E por conseguinte julgo que ao Governo do Estado não faltarão boas oportunidades para dar aplicação mais útil àqueles 300 ou 800 contos, de efeitos mais imediatos e mais proveitosos do que gastá-los na abertura das picadas de penetração num dos maiores sertões do Norte. Pois, basta saber que por falta de recursos paralisou-se a reconstrução da estrada de Poconé-Cuiabá; abandonou-se a ideia de terminar a estrada para São Luiz de Cáceres; ficou adiada, “sine die” a reforma e reconstrução da mais importante estrada do Estado, que liga esta capital com o Sul, que é a estrada para Campo Grande, e que representa para esta capital um dos maiores fatores de união dos seus interesses econômicos e políticos com o Sul do Estado. À Interventoria passada no seu primeiro ano, apresentei um memorial sobre a reforma e reconstrução desta estrada, reduzindo a sua distância a 800 quilômetros e permitindo em 20 horas fazer o fazer o seu percurso de Campo Grande.
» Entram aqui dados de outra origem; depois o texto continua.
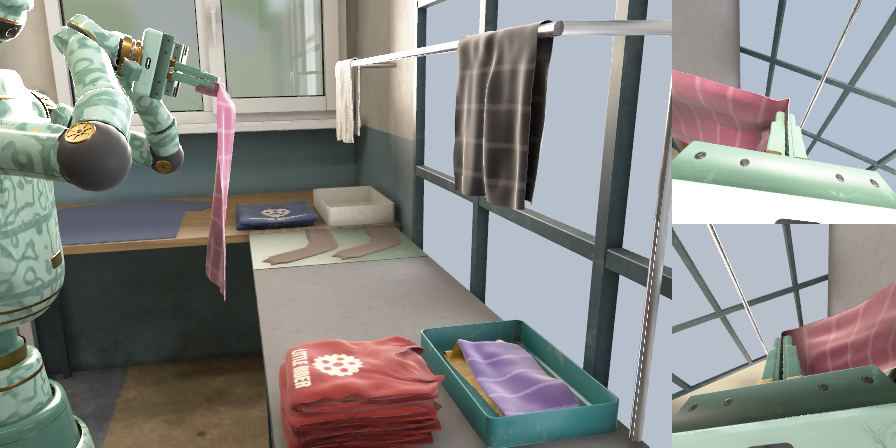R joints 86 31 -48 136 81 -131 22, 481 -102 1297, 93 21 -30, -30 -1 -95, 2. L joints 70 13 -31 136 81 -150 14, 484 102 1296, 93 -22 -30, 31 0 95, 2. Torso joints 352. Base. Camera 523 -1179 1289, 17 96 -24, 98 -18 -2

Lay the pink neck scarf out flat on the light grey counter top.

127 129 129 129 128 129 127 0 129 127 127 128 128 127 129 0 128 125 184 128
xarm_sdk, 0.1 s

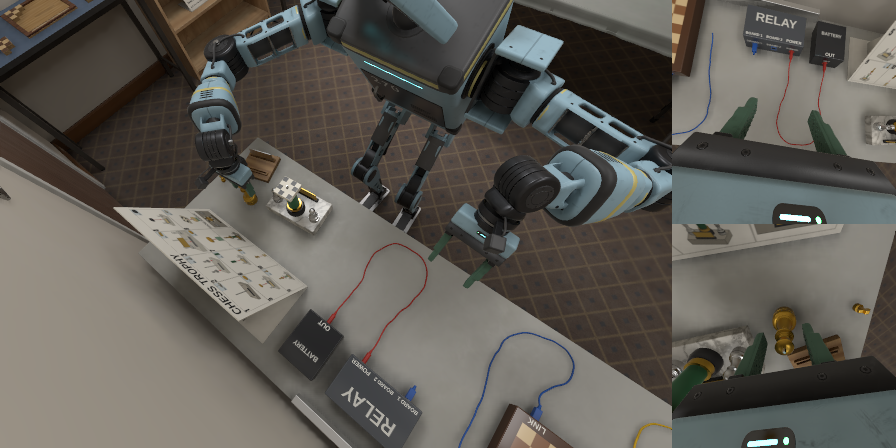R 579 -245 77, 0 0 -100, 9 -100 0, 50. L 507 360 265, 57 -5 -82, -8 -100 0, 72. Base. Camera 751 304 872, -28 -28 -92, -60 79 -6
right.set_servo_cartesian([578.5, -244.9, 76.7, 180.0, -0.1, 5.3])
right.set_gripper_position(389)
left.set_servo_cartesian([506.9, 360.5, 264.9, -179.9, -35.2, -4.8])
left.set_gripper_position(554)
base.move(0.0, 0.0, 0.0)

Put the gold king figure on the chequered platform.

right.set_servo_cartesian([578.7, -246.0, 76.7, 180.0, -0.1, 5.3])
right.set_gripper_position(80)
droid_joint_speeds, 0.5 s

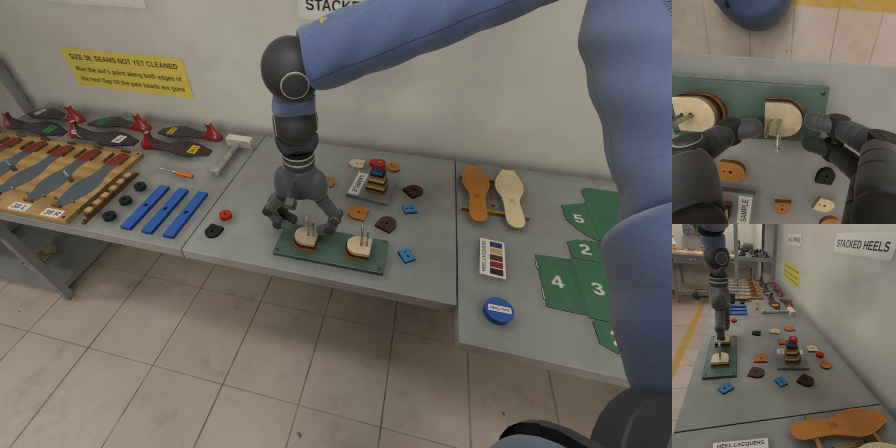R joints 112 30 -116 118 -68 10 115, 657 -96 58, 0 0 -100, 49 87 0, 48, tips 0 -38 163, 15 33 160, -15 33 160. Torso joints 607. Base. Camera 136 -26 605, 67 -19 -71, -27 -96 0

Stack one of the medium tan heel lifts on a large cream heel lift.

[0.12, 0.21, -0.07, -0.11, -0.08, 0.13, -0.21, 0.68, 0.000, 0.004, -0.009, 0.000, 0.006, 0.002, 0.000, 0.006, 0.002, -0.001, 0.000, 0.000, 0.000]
Mais outra importante estrada para S. Rita do Araguaia, que liga esta capital com Goiás, acha-se em o mais deplorável estado de conservação. Araguaiana (antigo Registro) até agora está sem estrada alguma para esta capital, entretanto, o Governo do Pará, obtendo já do Governo Provisório a respectiva subvenção, vai restabelecer a navegação do rio Araguaia até Leopoldina e Registro. Da mesma forma as duas florescentes vilas, Lageado e Pochoréu até agora não estão ligadas por uma boa estrada de rodagem. E a estrada de Rosário Oeste, uma das mais movimentadas, até agora ainda ressente-se na falta de algumas pontes e aterros, embora os esforços da Diretoria de Obras.
Mais ainda, o Governo viu-se obrigado a abandonar a terminação da estrada para Barra dos Bugres e largar à sua própria e triste sorte a estrada para Diamantino.
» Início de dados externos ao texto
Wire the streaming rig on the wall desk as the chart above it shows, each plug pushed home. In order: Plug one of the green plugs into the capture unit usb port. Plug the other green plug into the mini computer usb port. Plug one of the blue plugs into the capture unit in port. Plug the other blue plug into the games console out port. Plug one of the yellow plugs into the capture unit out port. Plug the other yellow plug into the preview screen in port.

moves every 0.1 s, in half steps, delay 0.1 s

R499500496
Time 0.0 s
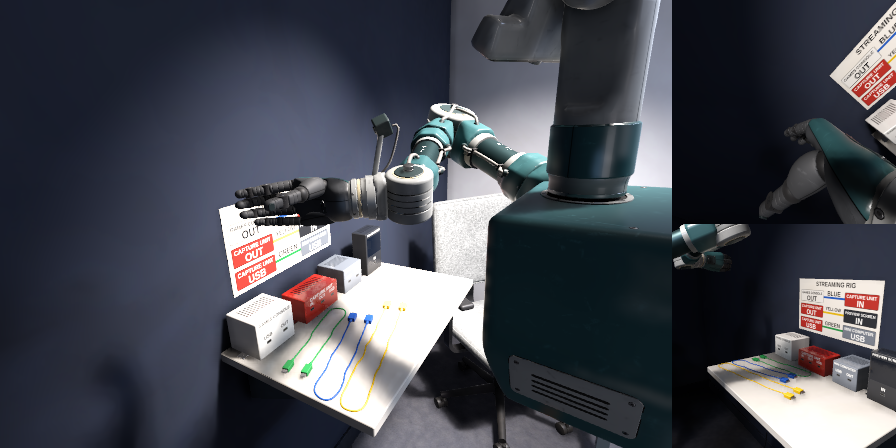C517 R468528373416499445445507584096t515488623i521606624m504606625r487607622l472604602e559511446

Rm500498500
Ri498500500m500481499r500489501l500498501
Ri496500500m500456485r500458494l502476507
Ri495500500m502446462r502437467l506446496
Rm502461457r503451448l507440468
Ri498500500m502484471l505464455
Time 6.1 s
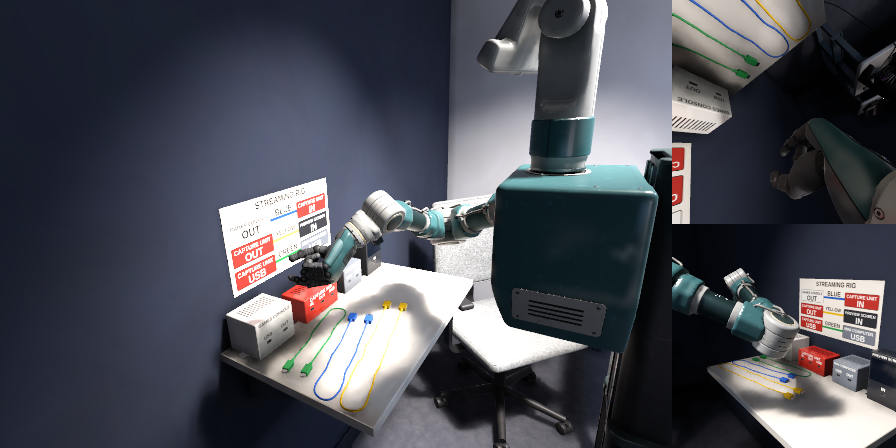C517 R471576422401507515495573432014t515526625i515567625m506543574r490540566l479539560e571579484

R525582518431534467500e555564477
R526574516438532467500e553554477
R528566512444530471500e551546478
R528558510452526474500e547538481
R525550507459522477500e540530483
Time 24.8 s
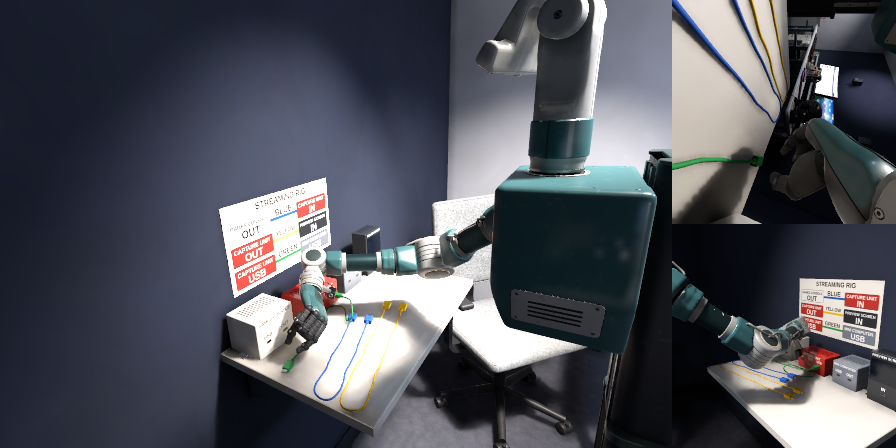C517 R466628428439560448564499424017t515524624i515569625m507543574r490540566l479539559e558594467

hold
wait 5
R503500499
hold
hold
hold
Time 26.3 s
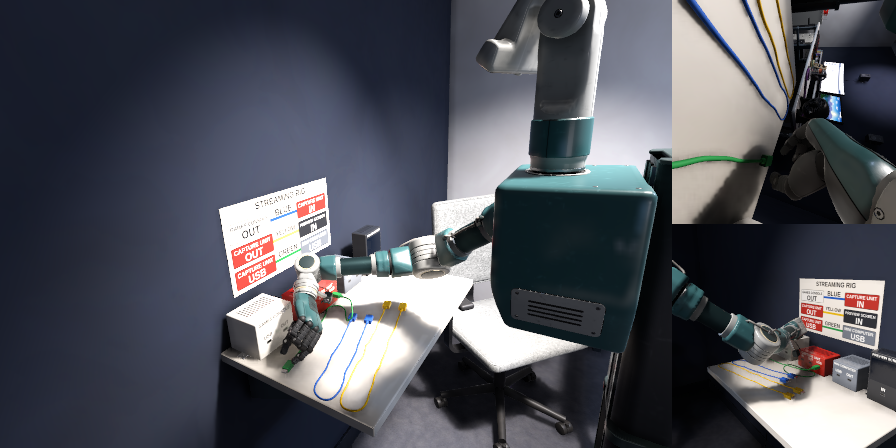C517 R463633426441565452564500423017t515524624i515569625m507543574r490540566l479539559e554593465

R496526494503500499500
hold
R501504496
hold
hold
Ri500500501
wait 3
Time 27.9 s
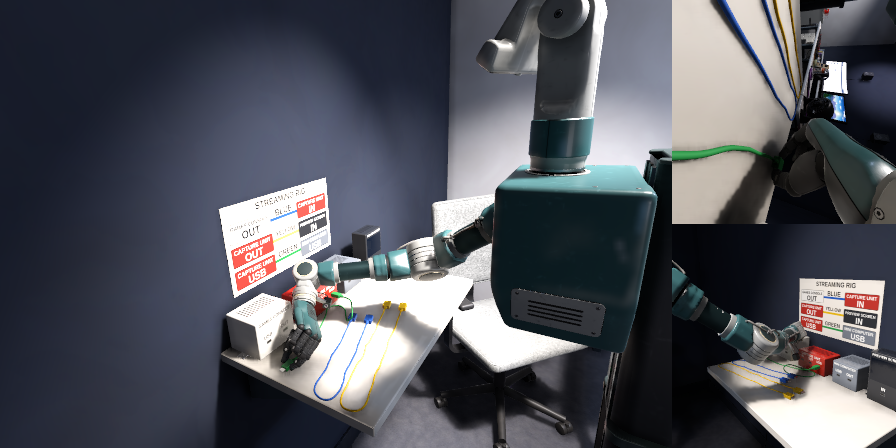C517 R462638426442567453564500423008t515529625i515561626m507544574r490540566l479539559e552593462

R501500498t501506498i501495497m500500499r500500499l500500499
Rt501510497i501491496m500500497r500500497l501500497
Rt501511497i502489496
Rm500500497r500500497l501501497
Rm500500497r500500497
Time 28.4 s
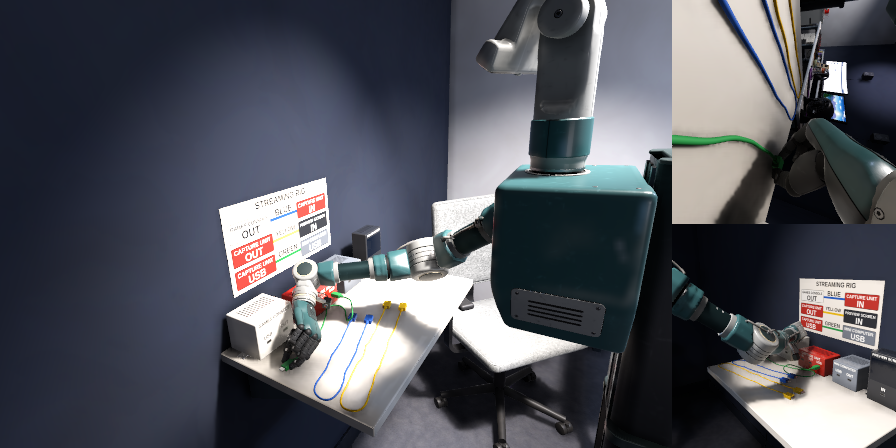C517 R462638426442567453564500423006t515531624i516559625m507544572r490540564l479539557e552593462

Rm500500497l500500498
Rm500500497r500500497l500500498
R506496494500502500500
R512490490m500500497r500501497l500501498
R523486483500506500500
E assim por diante não falando do Sul, que também necessita de algumas estradas, como por exemplo a ligação de Bela Vista com Porto Murtinho, aliás, esta ficou a cargo da Circunscrição Militar do Estado, e também Aquidauana necessita ligar-se com Coxim por boa estrada, para pôr-se em comunicação com esta capital diretamente.
Por conseguinte, seria muito mais proveitoso para o Estado, se esta ilustre comissão, que já demonstrou louvável interesse pelo progresso desta parte do Estado, em vista da extrema deficiência das comunicações desta capital, se resolvesse a organizar um memorial a este respeito e patrocinasse perante o Governo do Estado, para este conseguir do Governo da União uma verba de três mil contos de réis, para pôr toda a rede rodoviária desta capital em estado de completa eficiência.
Além disso, não seria demais se todos os homens de responsabilidade desta capital envidassem todos os esforços possíveis para obter do governo da União a estrada de ferro que ligasse esta capital à Goiás e Minas. Só esta estrada de ferro daria vida e prosperidade a todo o Norte do Estado, além de favorecer o progresso dos outros dois Estados, beneficiados por esta importante ferrovia. Se o Governo da União se resolvesse a estabelecer as grandes obras ferroviárias e rodoviárias por todo este vasto país, granjearia a enorme simpatia e apoio das grandes massas de povo, e só isto permitiria ao Governo sossegadamente cogitar de todas suas reformas políticas e administrativas.
Oxalá! Que Deus oriente os homens do governo deste país para que se decidam entrar no caminho racional de restauração da vida de trabalho e progresso econômico, que é o principal fator da estabilidade e felicidade dos governos e dos povos.

Cuiabá, Novembro de 1932.

Frei Wisnieski


NOTA: Publicado no livro “De Cuiabá a Santarém”.